Uses Direct Preference Optimization (DPO), a more efficient form of reinforcement learning
Directly learns from human preferences without complex reward modeling
Requires less compute for alignment while maintaining high performance
Open source approach allows for community verification and improvement
Training data focused heavily on coding and technical content

Anthropic and OpenAI’s Approach

Uses Constitutional AI (Anthropic) and Reinforcement Learning from Human Feedback (OpenAI)
More complex reward modeling process
Requires significant compute resources for alignment
Closed source training methodology
Broader training data covering more domains

The practical implications of these differences are:

DeepSeek-R1 excels at coding tasks due to its focused training
More efficient training allows for faster model iterations
Open source nature enables community-driven improvements
Lower compute requirements make it more practical to run locally

Important Note: Model Size Matters!

When pulling/configuring the models, note that the deepseek-r1-70b model is the one that stacks up best against openai and others. Without lots of VRAM or specialized hardware, it might be slow to run locally, albeit powerful. As you can see, the 32b model also stacks up relatively well, for something you can run for free.

chart showing model comparisons between openai and deepseek models

If you find you need 70b and your hardware is too slow, consider together or other hosted platforms that support deepseek’s model.

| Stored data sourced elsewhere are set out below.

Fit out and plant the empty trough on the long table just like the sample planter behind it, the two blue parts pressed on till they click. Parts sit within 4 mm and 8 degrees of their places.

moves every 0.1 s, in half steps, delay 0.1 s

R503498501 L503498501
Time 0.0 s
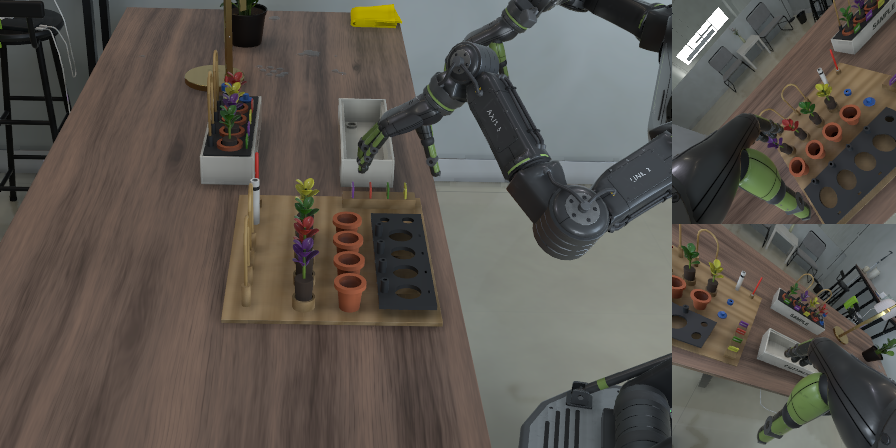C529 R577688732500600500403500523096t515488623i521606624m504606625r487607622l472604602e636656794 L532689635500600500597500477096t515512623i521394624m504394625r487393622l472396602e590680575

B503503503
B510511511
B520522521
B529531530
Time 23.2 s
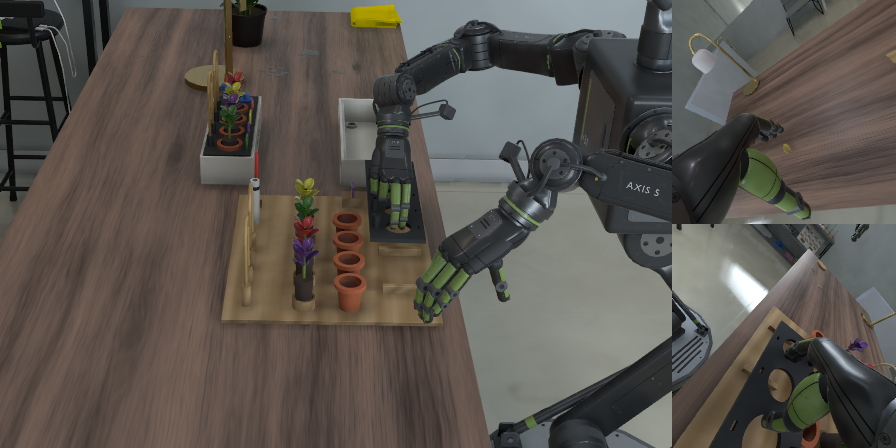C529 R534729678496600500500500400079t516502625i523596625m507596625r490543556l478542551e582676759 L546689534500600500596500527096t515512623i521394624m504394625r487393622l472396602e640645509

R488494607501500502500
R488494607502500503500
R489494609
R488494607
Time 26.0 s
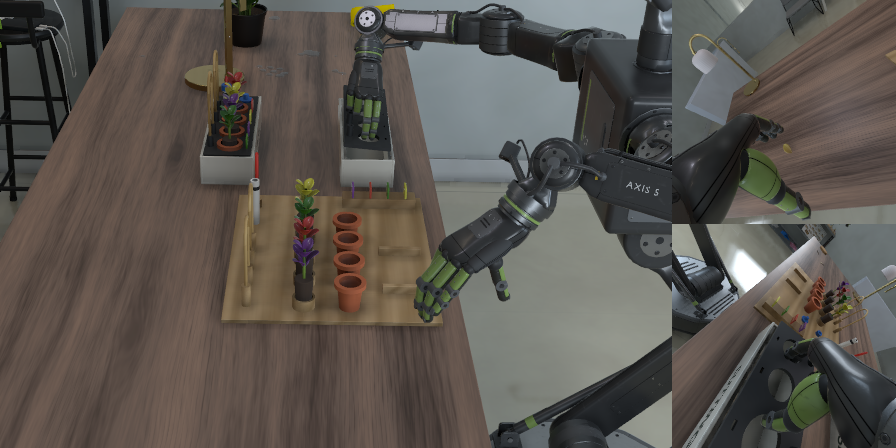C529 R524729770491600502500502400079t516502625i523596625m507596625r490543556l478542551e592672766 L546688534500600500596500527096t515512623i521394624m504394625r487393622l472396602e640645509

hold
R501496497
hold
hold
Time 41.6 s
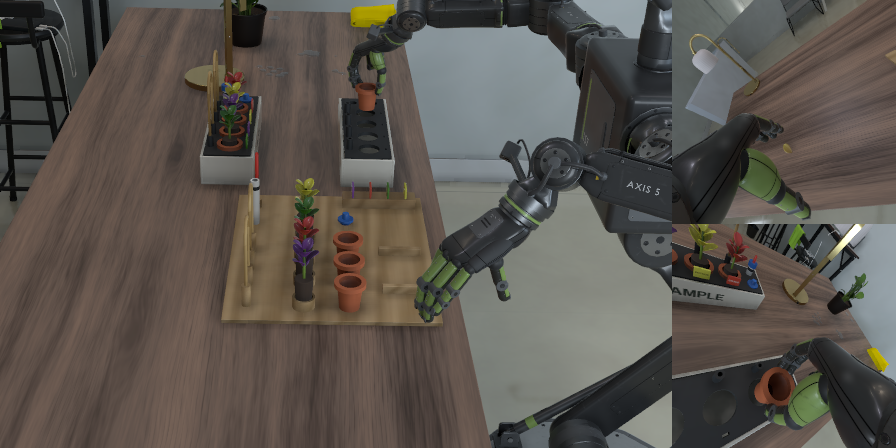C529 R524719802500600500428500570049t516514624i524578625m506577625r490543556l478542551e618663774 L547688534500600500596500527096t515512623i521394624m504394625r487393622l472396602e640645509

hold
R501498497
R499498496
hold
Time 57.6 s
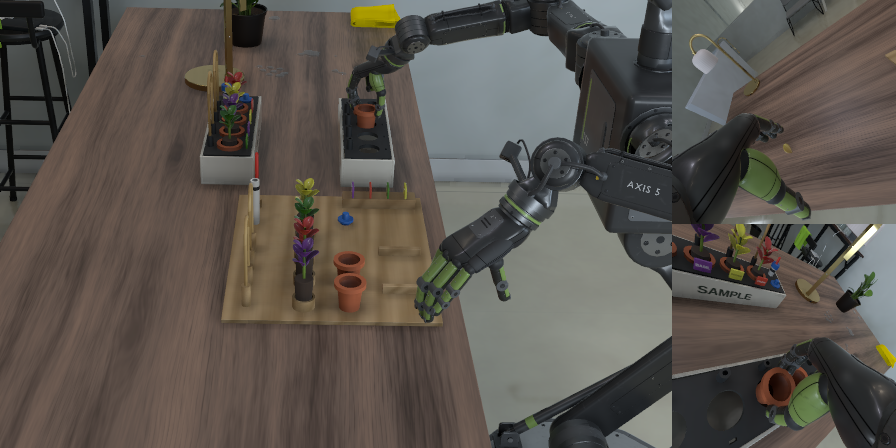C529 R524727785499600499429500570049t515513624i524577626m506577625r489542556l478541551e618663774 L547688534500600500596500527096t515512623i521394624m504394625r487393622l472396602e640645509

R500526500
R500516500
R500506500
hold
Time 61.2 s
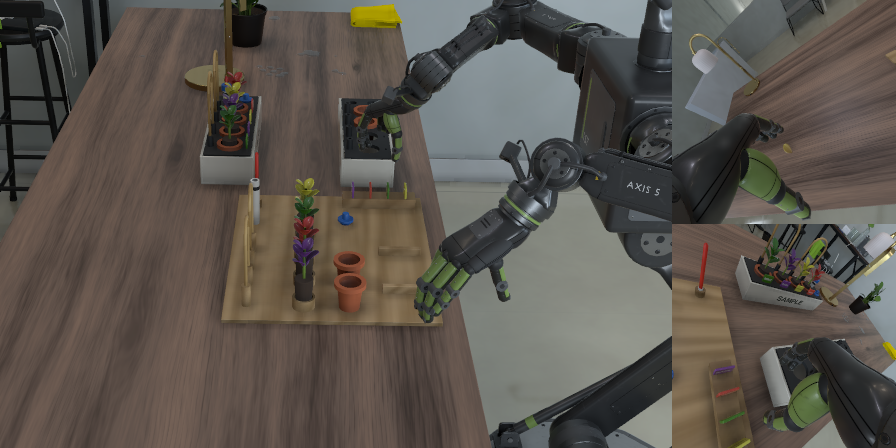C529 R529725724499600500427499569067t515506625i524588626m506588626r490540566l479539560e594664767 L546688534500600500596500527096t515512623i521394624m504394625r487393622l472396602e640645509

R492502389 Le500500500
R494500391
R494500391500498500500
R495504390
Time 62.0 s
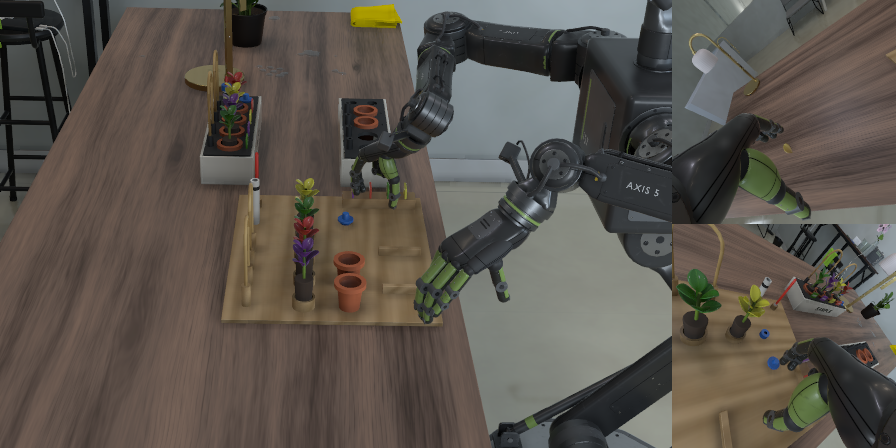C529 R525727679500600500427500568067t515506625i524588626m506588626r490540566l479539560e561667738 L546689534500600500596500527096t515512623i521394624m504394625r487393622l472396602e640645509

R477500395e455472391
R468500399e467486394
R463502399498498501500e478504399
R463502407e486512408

Performance Considerations

When running models locally, consider:

GPU Memory Requirements:
- DeepSeek-R1 7B: ~8GB VRAM
- DeepSeek-R1 13B: ~14GB VRAM
- Use quantized versions for lower memory usage
CPU-Only Operation:
- Possible but significantly slower
- Consider cloud options if local GPU isn’t available
Cloud Tradeoffs:
- Together/Cohere: Higher latency but no hardware requirements
- Local: Lower latency but needs capable hardware

Conclusion

Whether you choose to run DeepSeek-R1 locally or in the cloud, OpenWebUI provides a consistent interface across all providers. For development work, I recommend starting with Ollama for its simplicity, then moving to Together or Cohere if you need more compute power than your local machine can provide.

Remember to monitor your API usage when using cloud providers, as costs can add up quickly during heavy development sessions. Local setups, while requiring more powerful hardware, can be more cost-effective for long-term use.